Data Centers optimize

Storage virtualization: Pros and cons

Scott Reeves takes a look at the advantages and disadvantages of storage virtualization.

virtualization.in.the.data.center.jpg
Storage virtualization is not new, and there are several different approaches to it. One virtualization method might mean clumping all your storage into a big virtual storage pool and provisioning these storage pools to a server that then handles the provisioning of storage to other servers. No matter the method, the main difference now is the scale.

Host-based

One type of virtualization is host-based. This means using software on the hosts such as Logical Volume Manager (LVM). LVM is a way of mapping the physical disks to logical pools of storage. Host-based virtualization can use software such as LVM to create a pool of disks. The pool of disks can then be allocated to servers. It does not matter where the disk is provisioned from; it could be a SAN, or a NAS, or direct attached storage.

Storage devices have had abstraction of the physical to the logical for many years. Storage systems can usually be configured in RAID 0, 1, 10 or any other RAID configuration you may require. Once the configuration is completed, the creation of logical volumes can be carried out. When the logical volumes are assigned to a server, the server “sees” them as a disk. In reality, the data on the disk could be spread over several physical disks. However, the actual logical volume is presented to a host as one disk, and appears that way to the host. A further layer of virtualization can be added at the host by using host-based virtualization such as LVM.

Appliance-based

What about if you want a disk pool that spans two or more (maybe many more) storage arrays? A further layer of storage virtualization allows this. This is the appliance type model of storage virtualization. In this model, a node controls the provisioning of storage from the storage devices to the servers. This node is usually two or more servers. One server actually does the I/O type work, whilst the others act as failovers.

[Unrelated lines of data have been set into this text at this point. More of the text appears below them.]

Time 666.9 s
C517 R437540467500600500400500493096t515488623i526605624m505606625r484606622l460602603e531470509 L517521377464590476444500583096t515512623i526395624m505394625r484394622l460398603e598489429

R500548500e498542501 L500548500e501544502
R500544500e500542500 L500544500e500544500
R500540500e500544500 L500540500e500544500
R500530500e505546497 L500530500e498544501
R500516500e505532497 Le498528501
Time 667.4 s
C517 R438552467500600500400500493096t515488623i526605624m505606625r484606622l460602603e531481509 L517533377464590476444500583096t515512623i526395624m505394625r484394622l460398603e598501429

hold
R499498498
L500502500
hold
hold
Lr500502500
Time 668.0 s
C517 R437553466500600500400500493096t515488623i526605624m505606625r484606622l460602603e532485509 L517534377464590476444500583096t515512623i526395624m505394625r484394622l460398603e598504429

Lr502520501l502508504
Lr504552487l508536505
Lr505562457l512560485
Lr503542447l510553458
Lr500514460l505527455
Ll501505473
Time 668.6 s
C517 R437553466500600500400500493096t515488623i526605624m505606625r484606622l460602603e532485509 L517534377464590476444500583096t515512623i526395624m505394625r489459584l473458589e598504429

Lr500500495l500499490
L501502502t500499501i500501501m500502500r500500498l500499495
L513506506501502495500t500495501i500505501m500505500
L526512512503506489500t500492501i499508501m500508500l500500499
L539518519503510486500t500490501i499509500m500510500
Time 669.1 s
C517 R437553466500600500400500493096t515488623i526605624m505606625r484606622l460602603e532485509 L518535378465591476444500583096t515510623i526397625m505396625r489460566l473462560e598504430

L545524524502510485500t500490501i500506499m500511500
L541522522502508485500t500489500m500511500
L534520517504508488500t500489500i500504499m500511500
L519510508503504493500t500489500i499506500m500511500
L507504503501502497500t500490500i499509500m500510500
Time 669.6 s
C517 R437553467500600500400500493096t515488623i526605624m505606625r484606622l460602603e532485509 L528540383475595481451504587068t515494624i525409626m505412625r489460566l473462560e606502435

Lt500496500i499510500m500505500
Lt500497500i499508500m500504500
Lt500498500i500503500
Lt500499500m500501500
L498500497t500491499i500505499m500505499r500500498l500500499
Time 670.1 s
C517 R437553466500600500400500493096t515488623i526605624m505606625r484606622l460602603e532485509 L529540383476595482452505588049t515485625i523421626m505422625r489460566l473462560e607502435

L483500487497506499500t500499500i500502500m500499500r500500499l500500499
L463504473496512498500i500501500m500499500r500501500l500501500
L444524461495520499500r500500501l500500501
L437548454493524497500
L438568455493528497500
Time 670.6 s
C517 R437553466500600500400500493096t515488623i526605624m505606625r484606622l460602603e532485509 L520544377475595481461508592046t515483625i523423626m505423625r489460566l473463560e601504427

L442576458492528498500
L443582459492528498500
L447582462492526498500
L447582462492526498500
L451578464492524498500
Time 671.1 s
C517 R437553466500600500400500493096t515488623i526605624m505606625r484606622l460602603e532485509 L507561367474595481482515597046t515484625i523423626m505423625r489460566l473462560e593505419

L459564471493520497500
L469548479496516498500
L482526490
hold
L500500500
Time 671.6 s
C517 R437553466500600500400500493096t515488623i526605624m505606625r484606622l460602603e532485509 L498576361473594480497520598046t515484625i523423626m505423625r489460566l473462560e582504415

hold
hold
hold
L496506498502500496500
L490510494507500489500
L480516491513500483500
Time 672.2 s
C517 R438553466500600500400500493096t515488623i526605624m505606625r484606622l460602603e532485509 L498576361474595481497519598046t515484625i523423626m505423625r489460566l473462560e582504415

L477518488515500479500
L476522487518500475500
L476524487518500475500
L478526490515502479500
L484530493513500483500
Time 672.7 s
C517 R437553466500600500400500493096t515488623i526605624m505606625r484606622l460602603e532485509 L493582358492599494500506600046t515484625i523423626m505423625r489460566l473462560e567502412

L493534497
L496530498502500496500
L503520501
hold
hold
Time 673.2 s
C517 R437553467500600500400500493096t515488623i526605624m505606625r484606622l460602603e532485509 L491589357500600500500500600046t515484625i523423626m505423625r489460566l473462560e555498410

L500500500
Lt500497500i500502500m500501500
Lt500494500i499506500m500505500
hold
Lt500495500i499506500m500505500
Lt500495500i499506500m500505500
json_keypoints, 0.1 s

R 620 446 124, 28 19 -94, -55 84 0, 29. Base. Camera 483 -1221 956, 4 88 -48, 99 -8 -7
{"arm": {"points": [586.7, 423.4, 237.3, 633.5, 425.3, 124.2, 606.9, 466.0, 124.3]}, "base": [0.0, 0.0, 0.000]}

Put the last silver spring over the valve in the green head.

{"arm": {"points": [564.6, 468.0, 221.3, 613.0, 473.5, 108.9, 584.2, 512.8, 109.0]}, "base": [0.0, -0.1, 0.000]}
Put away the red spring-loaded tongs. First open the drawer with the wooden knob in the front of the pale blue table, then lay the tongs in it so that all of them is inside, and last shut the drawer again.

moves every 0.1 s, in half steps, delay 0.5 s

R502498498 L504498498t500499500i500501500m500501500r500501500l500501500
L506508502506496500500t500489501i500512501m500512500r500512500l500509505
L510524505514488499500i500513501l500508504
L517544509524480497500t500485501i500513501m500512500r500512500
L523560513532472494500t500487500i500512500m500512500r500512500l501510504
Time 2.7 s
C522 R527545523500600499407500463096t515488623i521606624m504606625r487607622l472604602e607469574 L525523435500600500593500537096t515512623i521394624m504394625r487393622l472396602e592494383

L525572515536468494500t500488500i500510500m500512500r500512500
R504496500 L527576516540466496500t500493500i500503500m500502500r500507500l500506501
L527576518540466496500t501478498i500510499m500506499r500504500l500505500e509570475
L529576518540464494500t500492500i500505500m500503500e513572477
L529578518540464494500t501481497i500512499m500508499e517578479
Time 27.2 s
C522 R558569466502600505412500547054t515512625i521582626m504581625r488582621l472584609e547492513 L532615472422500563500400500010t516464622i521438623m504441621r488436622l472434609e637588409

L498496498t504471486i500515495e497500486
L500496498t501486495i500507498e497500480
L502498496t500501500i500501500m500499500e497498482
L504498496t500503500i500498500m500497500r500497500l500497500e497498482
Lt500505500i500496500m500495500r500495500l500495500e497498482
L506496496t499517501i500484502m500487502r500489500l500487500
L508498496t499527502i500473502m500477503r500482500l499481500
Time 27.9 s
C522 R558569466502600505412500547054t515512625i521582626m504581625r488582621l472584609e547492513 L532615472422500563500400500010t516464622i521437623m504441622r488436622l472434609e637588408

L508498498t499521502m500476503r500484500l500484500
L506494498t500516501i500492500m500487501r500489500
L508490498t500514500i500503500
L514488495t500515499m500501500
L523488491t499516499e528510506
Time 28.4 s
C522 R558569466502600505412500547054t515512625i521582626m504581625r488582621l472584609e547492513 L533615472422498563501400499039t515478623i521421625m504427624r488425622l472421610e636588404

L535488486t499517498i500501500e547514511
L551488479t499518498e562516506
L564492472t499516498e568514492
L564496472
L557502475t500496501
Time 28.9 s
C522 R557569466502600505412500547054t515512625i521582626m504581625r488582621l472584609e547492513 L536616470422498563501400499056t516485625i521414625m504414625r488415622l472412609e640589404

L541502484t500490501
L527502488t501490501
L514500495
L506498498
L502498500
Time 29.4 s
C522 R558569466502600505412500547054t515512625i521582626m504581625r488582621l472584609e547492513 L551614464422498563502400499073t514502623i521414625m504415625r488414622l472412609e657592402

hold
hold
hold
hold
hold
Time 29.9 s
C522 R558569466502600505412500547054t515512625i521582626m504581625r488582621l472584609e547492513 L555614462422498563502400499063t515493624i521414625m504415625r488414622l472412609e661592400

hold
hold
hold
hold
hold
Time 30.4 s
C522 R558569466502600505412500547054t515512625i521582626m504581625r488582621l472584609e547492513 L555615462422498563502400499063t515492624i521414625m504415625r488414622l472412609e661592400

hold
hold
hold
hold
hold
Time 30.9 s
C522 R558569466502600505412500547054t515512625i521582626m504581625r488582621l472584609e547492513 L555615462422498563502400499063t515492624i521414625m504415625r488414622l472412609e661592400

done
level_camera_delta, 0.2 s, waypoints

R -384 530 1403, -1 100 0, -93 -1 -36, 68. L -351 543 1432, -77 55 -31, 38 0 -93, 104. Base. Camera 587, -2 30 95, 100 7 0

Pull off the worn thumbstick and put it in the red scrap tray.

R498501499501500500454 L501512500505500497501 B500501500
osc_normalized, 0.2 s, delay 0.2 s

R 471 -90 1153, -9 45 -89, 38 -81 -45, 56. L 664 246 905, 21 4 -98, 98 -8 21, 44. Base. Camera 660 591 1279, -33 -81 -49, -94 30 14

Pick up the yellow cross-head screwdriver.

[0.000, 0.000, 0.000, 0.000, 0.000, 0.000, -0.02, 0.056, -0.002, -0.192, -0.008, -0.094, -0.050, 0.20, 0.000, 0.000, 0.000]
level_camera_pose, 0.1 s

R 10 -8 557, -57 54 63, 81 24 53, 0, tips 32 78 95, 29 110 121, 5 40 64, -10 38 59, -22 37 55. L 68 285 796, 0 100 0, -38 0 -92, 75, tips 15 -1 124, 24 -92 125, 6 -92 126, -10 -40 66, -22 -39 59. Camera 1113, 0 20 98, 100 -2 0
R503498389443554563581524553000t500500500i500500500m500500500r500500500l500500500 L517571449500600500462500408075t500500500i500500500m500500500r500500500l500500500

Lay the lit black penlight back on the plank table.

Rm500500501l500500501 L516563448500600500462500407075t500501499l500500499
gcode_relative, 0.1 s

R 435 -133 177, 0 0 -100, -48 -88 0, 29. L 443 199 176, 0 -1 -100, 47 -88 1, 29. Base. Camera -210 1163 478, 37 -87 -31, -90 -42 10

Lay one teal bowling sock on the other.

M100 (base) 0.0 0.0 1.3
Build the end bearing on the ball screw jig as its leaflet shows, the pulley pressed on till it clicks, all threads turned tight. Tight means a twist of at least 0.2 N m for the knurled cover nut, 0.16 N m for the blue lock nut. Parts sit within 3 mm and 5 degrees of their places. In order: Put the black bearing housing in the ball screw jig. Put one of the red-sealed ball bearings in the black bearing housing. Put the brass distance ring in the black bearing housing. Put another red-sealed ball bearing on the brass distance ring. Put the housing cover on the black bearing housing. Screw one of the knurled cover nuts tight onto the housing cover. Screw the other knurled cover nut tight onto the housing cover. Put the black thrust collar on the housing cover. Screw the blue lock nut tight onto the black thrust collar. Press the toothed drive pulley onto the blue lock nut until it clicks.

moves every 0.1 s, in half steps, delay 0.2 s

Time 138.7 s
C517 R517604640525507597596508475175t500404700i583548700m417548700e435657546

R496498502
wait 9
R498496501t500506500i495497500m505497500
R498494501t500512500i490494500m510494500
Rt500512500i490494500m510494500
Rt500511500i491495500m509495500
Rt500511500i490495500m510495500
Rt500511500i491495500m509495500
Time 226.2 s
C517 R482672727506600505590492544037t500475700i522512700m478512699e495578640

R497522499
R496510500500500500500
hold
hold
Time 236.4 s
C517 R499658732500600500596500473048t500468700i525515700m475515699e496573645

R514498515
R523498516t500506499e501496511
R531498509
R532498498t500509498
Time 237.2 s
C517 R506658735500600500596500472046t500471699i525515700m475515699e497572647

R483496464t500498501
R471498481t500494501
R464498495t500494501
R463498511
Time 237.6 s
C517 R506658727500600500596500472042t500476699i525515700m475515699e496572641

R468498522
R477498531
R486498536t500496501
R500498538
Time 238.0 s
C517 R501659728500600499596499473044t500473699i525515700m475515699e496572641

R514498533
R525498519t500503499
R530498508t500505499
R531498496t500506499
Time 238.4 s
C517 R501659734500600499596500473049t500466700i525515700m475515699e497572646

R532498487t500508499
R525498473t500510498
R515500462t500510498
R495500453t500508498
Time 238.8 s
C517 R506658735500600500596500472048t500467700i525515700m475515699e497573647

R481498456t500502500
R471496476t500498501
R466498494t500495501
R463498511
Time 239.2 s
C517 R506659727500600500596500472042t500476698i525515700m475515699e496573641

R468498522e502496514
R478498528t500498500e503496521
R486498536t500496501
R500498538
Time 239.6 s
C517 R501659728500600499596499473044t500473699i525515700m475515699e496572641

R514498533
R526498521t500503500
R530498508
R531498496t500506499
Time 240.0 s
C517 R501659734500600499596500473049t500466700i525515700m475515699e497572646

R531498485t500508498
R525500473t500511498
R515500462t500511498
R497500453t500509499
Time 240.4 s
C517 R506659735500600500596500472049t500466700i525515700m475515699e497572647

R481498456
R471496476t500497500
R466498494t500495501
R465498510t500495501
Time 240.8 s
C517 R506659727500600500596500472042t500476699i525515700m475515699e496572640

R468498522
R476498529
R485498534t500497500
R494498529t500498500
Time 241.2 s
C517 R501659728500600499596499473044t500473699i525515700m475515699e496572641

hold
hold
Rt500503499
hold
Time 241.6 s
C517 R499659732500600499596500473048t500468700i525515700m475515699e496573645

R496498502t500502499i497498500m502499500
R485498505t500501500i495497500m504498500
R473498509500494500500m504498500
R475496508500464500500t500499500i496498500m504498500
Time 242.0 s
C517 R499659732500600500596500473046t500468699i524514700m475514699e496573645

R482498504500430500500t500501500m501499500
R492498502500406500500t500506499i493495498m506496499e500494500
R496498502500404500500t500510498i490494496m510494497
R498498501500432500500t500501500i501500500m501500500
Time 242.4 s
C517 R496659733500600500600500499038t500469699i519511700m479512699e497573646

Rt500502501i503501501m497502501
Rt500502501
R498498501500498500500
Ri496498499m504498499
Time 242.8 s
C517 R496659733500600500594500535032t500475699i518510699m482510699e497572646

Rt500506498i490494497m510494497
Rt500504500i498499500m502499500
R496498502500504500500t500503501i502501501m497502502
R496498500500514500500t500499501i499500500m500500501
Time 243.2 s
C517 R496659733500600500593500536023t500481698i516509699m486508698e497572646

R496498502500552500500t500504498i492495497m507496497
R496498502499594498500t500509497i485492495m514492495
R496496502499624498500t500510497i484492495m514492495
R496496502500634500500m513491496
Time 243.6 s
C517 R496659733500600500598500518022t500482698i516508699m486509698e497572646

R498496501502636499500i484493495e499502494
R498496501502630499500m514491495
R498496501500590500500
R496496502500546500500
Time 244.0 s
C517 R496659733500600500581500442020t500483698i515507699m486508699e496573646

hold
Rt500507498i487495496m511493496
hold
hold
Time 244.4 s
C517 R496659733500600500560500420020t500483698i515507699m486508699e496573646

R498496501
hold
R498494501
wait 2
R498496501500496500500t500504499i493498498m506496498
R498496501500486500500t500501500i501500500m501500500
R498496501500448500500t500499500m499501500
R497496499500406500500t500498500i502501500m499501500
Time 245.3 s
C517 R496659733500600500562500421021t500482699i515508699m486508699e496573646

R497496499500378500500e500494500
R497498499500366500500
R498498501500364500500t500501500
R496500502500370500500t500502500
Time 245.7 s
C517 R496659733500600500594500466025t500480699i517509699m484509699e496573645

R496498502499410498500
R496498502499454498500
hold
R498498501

The idea of appliance storage virtualization is similar to a volume group in LVM. The difference is the scale; one or more storage arrays are clumped together to create storage pools. Depending on the vendor, you can then create virtual disks (IBM call them vdisks, for example). The virtual disks can then be allocated to the servers (which still see them as a disk) and host based virtualization can be used on the server side.

What advantages does this have? For one thing, you can have more than one type of storage array attached to your SAN, but it does not look any different to the servers. For another, you can often do migrations swiftly. Virtualization on this scale usually comes with software mirroring, making migration of data fast and with little or no downtime to the applications using the storage.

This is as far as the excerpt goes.